When will he start getting really nervous?
“Last August,” he quipped. “I’m always nervous.”
Steilen is best known as a script-doctor for movies such as “There’s Something About Mary” and “Dumb and Dumber,” but he has also written many of his own screenplays. In fact, Steilen and collaborator Jess Walter, the Spokane novelist, may have the distinction of selling the last property in Hollywood before the strike deadline.
Here’s how it happened: He and Walter had been working on a pitch – a story outline – for a movie called “Teach,” about a burned-out teacher who organizes his detention students into a heist squad. Steilen and Walter had even received some interest from Jack Nicholson. So, three weeks before the strike deadline, Steilen and Walter went to Hollywood to pitch the idea to some studios.
They sensed that the studios were reluctant to buy an idea that still lacked a script, with a strike looming. So Steilen said to Walter, “We can knock this script out and then, when they hear it’s already finished, they’ll have no strike worries.”
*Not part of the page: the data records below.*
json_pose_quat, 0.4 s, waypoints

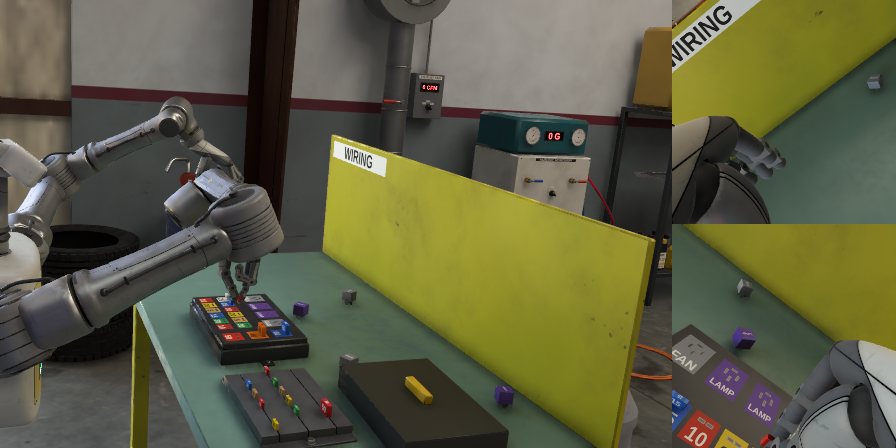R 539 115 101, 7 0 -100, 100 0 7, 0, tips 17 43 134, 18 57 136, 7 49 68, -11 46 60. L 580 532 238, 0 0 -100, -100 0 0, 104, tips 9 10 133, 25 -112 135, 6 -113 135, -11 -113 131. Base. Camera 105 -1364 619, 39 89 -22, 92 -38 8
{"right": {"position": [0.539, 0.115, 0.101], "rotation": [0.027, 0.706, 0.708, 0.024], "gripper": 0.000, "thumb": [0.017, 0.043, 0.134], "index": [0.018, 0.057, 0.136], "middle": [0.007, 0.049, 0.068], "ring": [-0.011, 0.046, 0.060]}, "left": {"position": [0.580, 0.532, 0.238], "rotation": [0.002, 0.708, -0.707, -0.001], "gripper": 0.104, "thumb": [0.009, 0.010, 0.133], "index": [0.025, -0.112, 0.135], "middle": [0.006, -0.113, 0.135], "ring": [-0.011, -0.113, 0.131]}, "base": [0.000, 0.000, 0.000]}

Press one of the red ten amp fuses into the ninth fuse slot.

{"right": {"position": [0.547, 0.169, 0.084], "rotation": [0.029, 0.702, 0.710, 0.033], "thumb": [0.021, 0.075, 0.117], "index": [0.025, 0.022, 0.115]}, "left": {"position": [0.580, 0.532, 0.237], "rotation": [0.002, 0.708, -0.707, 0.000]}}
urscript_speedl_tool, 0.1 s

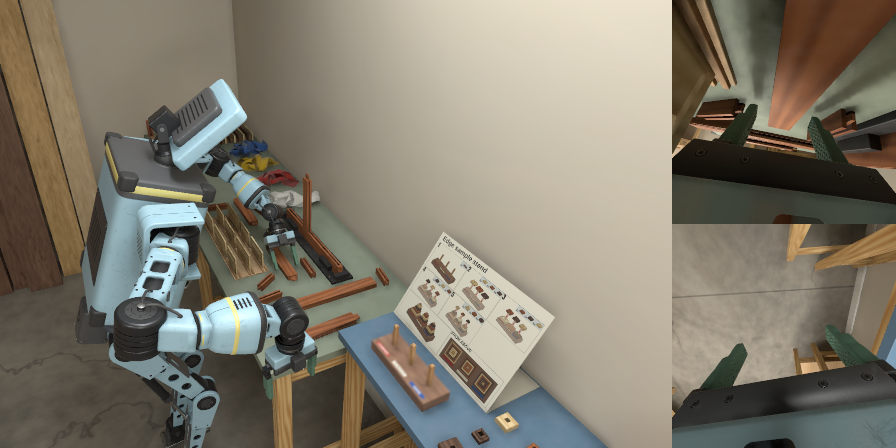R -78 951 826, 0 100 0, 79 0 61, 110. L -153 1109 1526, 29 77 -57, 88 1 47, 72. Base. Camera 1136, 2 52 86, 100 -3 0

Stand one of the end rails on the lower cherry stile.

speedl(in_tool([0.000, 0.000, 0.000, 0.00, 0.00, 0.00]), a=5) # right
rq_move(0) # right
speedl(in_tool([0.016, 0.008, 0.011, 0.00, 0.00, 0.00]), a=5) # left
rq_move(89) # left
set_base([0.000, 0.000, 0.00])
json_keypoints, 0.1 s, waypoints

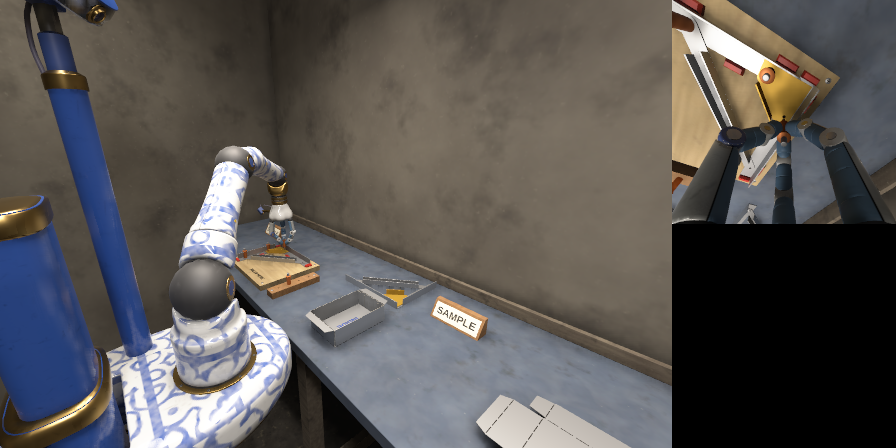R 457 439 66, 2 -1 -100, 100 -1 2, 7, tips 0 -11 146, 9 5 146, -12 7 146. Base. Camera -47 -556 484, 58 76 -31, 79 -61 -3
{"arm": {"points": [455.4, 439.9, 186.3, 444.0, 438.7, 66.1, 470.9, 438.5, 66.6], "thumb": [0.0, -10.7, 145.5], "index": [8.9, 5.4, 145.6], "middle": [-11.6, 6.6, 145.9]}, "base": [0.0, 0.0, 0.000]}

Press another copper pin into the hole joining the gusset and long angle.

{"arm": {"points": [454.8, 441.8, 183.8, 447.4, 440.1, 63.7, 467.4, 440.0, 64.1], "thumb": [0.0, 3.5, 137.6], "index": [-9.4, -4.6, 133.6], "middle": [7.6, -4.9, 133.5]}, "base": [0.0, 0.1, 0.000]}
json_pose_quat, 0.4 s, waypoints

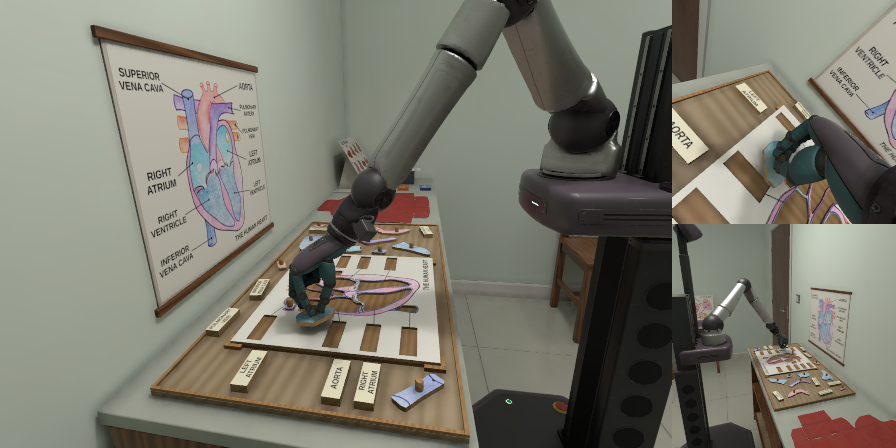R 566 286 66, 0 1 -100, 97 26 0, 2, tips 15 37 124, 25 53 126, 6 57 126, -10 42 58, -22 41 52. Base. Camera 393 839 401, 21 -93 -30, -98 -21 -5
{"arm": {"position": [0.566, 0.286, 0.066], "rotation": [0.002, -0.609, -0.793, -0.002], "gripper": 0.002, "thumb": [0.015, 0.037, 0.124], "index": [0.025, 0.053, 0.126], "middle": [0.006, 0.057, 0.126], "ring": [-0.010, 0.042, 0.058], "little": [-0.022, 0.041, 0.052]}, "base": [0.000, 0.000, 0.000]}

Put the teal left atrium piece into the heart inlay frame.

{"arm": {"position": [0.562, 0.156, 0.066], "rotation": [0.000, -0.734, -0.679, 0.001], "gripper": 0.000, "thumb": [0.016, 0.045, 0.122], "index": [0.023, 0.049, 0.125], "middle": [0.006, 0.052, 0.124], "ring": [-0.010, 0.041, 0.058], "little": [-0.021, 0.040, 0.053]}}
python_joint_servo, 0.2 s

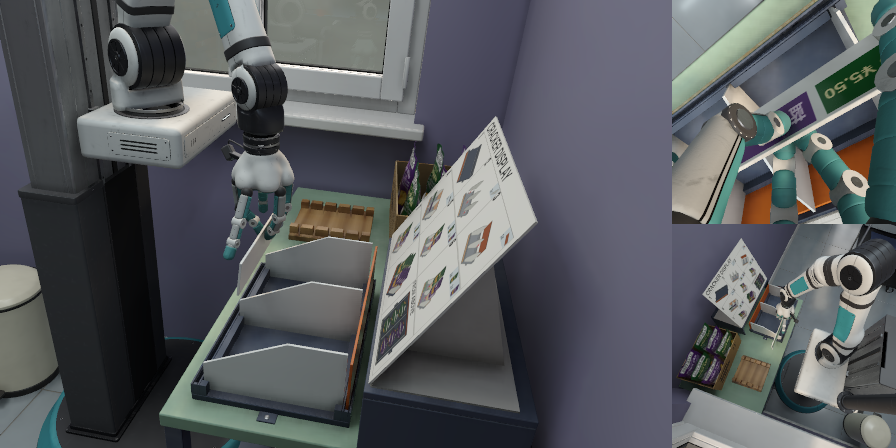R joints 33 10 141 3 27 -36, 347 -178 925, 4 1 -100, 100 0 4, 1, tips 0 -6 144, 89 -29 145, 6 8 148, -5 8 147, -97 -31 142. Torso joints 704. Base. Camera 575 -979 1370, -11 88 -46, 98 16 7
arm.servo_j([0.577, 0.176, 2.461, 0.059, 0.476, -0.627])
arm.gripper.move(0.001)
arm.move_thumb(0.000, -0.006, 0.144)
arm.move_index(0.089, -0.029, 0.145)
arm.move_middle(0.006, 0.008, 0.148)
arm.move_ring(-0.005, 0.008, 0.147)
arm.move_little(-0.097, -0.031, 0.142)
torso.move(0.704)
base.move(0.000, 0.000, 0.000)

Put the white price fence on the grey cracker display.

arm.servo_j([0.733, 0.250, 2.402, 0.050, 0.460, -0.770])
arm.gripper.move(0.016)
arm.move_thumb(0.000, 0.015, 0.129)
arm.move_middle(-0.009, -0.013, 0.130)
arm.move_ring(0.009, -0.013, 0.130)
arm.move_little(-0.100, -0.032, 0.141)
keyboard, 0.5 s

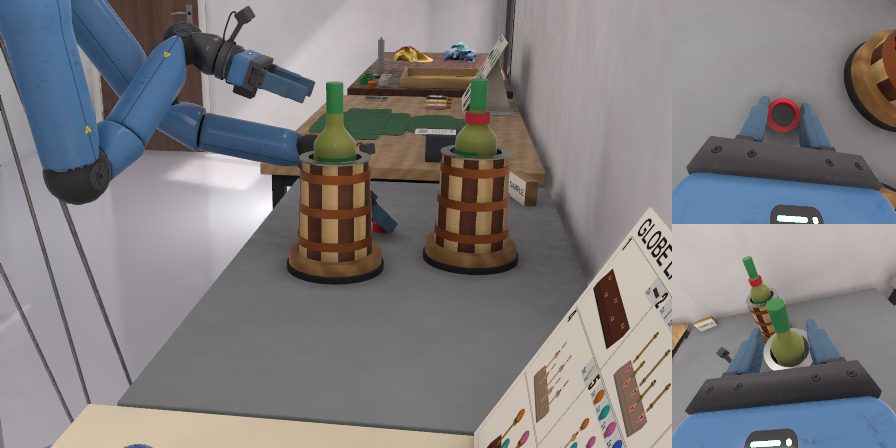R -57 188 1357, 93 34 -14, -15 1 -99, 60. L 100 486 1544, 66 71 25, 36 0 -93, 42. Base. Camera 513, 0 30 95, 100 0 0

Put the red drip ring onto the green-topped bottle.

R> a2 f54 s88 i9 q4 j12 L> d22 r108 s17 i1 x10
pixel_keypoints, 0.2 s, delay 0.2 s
They came back to Spokane, holed themselves up in Steilen’s office for three weeks and pounded out the whole thing.
“It’s the fastest script I ever did,” said Steilen. “And then we said (to the studios), ‘And by the way, the script’s done.’ Bam, suddenly they did our deal that day.”
Steilen said he was told it was “the last sale in Los Angeles” before the deadline. He has no way of verifying that, however.
“It could be B.S., but it’s a fun story, anyway,” said Steilen.
So now Steilen has plenty of existing projects to fiddle with. He and Walter are also working on a script on spec about some aging hard rockers who suddenly find themselves stars of the kiddie music scene. Think Keith Richard turning into a Wiggle.
Steilen was raised in Spokane and originally had plans to be a poet.
“My father was a Jesuit-educated intellectual who thought movies were for sub-mentals,” said Steilen. “(Pause) And has been proven correct.”
He went to college at the University of Washington, University of Massachusetts, the University of Southern California and the UCLA film school.
After that first abortive TV writing attempt, he spent time teaching college English in San Diego and then slowly made his way back to Hollywood, partly with the help of his old G-Prep pal, Julia Sweeney.
Steilen honed his craft and cultivated relationships. By the mid-1990s he became known for his ability to adapt an existing script for a specific star, i.e., “Dumb and Dumber” for Jim Carrey. He also wrote and directed his own movie, “The Settlement,” starring John C. Reilly, in 1999 for HBO.
Then, in 2002, he moved to Spokane with his wife Carrie and two children. He wanted to come back home, but he was nervous about how it would affect his career. Would he disappear from the Hollywood radar?
“Smartest career move I ever made,” he says now. “Suddenly, when I wasn’t in town, I became so much smarter.”
Hollywood has been throwing plenty of work his way, but if the strike doesn’t end soon, that could dry up. And for TV writers, the work has already dried up.
“Sometimes it sounds like people are making fortunes,” said Steilen. “But those shows come and go so fast. You might get paid well for a year and not have a job for three or four years. It’s a high risk business, and the guild mitigates that risk. I’m a supporter of the union and a supporter of the strike, but do I wish it never happened? Yes.”